今回の特選エンタでは、表現、暮らし、美容、仕事のすべてを自分らしく楽しむための本たちが並びました。どれも「今の自分を大切にしながら前を向きたい」という方に寄り添ってくれる本です。読書の秋に限らず、日々の暮らしに小さな灯をともしてくれるような一冊との出会いがあるかもしれません。
みんな!グリーンだよ「絵師が描いた園芸の世界〜浮世絵を彩る花々〜」
2025年5月16日放送の『あさイチ』では、「みんな!グリーンだよ」のコーナーで、江戸時代の浮世絵に描かれた草花をテーマに、当時の人々の園芸文化が紹介されました。花に親しんでいた江戸っ子たちの暮らしぶりが浮世絵の中から見えてきます。
・150年以上前に日本を訪れたイギリスの植物学者ロバート・フォーチュンは、日記の中で「日本人は誰もが花を好む」と書き残しています。身分に関係なく花を愛した文化は、当時のヨーロッパとは大きく異なる点だったそうです。庶民の暮らしに花が根づいていたことがうかがえます。
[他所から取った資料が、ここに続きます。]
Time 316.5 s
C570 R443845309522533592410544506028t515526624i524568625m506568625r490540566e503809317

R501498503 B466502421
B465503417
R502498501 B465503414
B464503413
・番組で紹介された歌川広重の「東海道五十三次 丸子」には、中国から伝わったとされる長春バラが描かれており、江戸時代にもバラが身近だったことがわかります。また、広重の別の作品「四季の花園」には、スカシユリやクレマチスなどの花々が色鮮やかに描かれ、四季の移ろいを楽しむ心が表現されています。
・さらに、葛飾北斎の「山満多山」や歌川豊国の「四季花くらべの内 秋」にも多彩な草花が登場します。これらの浮世絵は、単なる美術品ではなく、当時の人々がどんな植物を好んで育て、どのように暮らしに取り入れていたかを映し出す文化的資料でもあります。
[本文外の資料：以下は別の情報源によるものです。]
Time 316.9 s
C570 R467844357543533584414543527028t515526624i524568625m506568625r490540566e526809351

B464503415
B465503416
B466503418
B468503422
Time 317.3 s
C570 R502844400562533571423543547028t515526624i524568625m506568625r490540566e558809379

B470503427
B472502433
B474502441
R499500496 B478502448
・スタジオでは、実際に長春バラやスカシユリが用意され、再現された江戸の竹製じょうろも登場。広重の絵に描かれたじょうろの形状を参考に作られたもので、当時の生活道具の工夫や美意識の高さが感じられるアイテムでした。
・江戸時代の植木鉢も特徴的で、縁に模様が施されたものが多く、見た目にも華やかさがありました。番組では、現代でも楽しめるように、好きな植物を江戸時代風の鉢に植え替えて楽しむ方法も紹介されました。鉢底にネットを敷き、草花用の培養土を入れて植えるだけで、簡単に雰囲気が出せるとのこと。畳や竹製の台に乗せ、衝立を背景に立てると、より一層江戸の園芸気分を味わえるそうです。
このコーナーでは、浮世絵を通して見る江戸の園芸文化と、現代に活かせる花の楽しみ方が紹介され、日本人が昔から自然と共に暮らし、季節を感じてきたことを改めて実感できる内容となりました。絵の中の花が語りかけてくるようなひとときでした。